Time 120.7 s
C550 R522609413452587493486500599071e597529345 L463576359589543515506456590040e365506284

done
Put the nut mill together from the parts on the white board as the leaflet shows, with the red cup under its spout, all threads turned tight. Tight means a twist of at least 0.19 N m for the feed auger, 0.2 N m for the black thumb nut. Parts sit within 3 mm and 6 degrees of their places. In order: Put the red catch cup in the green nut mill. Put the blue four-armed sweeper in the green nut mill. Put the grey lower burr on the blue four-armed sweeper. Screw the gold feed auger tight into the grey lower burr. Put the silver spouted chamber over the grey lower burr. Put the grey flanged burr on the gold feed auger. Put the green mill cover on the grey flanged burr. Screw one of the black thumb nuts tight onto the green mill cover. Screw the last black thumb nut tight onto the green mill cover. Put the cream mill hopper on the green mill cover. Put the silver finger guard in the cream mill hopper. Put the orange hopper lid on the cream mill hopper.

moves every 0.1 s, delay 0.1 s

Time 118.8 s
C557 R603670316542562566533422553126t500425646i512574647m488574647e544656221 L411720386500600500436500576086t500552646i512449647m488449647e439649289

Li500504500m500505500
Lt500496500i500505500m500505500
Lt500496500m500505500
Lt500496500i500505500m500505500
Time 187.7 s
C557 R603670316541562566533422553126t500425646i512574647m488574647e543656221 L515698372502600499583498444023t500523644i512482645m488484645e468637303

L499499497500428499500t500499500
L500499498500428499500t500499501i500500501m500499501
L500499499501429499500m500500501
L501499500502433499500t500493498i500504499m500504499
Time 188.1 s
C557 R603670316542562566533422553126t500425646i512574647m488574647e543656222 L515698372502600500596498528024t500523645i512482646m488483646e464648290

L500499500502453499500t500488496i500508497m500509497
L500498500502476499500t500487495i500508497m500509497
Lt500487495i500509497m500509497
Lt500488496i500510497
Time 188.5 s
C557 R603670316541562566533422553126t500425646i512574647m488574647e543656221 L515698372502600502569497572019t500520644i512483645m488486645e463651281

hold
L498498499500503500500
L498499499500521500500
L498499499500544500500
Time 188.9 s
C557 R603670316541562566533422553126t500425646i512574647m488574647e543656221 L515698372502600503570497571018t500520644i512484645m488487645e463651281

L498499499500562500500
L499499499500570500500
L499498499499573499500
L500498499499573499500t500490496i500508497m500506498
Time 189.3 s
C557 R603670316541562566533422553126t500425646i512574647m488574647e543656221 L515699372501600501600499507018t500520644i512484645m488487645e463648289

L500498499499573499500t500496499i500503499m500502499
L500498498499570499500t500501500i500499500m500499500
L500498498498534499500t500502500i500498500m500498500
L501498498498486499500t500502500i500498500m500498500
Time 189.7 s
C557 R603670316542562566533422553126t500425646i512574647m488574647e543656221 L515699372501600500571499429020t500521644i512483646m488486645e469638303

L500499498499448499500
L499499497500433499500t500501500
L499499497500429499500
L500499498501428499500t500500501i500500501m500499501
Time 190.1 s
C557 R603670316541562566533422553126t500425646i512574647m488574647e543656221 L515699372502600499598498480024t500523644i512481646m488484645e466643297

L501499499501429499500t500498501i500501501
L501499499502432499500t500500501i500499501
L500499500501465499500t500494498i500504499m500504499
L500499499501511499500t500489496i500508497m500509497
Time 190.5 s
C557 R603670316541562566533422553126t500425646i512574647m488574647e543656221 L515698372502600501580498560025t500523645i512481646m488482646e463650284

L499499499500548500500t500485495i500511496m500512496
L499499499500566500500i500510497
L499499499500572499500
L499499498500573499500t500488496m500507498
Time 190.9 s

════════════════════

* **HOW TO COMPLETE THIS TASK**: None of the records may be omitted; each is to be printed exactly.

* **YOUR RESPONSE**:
Time 120.7 s
C550 R522609413452587493486500599071e597529345 L463576359589543515506456590040e365506284

done
Put the nut mill together from the parts on the white board as the leaflet shows, with the red cup under its spout, all threads turned tight. Tight means a twist of at least 0.19 N m for the feed auger, 0.2 N m for the black thumb nut. Parts sit within 3 mm and 6 degrees of their places. In order: Put the red catch cup in the green nut mill. Put the blue four-armed sweeper in the green nut mill. Put the grey lower burr on the blue four-armed sweeper. Screw the gold feed auger tight into the grey lower burr. Put the silver spouted chamber over the grey lower burr. Put the grey flanged burr on the gold feed auger. Put the green mill cover on the grey flanged burr. Screw one of the black thumb nuts tight onto the green mill cover. Screw the last black thumb nut tight onto the green mill cover. Put the cream mill hopper on the green mill cover. Put the silver finger guard in the cream mill hopper. Put the orange hopper lid on the cream mill hopper.

moves every 0.1 s, delay 0.1 s

Time 118.8 s
C557 R603670316542562566533422553126t500425646i512574647m488574647e544656221 L411720386500600500436500576086t500552646i512449647m488449647e439649289

Li500504500m500505500
Lt500496500i500505500m500505500
Lt500496500m500505500
Lt500496500i500505500m500505500
Time 187.7 s
C557 R603670316541562566533422553126t500425646i512574647m488574647e543656221 L515698372502600499583498444023t500523644i512482645m488484645e468637303

L499499497500428499500t500499500
L500499498500428499500t500499501i500500501m500499501
L500499499501429499500m500500501
L501499500502433499500t500493498i500504499m500504499
Time 188.1 s
C557 R603670316542562566533422553126t500425646i512574647m488574647e543656222 L515698372502600500596498528024t500523645i512482646m488483646e464648290

L500499500502453499500t500488496i500508497m500509497
L500498500502476499500t500487495i500508497m500509497
Lt500487495i500509497m500509497
Lt500488496i500510497
Time 188.5 s
C557 R603670316541562566533422553126t500425646i512574647m488574647e543656221 L515698372502600502569497572019t500520644i512483645m488486645e463651281

hold
L498498499500503500500
L498499499500521500500
L498499499500544500500
Time 188.9 s
C557 R603670316541562566533422553126t500425646i512574647m488574647e543656221 L515698372502600503570497571018t500520644i512484645m488487645e463651281

L498499499500562500500
L499499499500570500500
L499498499499573499500
L500498499499573499500t500490496i500508497m500506498
Time 189.3 s
C557 R603670316541562566533422553126t500425646i512574647m488574647e543656221 L515699372501600501600499507018t500520644i512484645m488487645e463648289

L500498499499573499500t500496499i500503499m500502499
L500498498499570499500t500501500i500499500m500499500
L500498498498534499500t500502500i500498500m500498500
L501498498498486499500t500502500i500498500m500498500
Time 189.7 s
C557 R603670316542562566533422553126t500425646i512574647m488574647e543656221 L515699372501600500571499429020t500521644i512483646m488486645e469638303

L500499498499448499500
L499499497500433499500t500501500
L499499497500429499500
L500499498501428499500t500500501i500500501m500499501
Time 190.1 s
C557 R603670316541562566533422553126t500425646i512574647m488574647e543656221 L515699372502600499598498480024t500523644i512481646m488484645e466643297

L501499499501429499500t500498501i500501501
L501499499502432499500t500500501i500499501
L500499500501465499500t500494498i500504499m500504499
L500499499501511499500t500489496i500508497m500509497
Time 190.5 s
C557 R603670316541562566533422553126t500425646i512574647m488574647e543656221 L515698372502600501580498560025t500523645i512481646m488482646e463650284

L499499499500548500500t500485495i500511496m500512496
L499499499500566500500i500510497
L499499499500572499500
L499499498500573499500t500488496m500507498
Time 190.9 s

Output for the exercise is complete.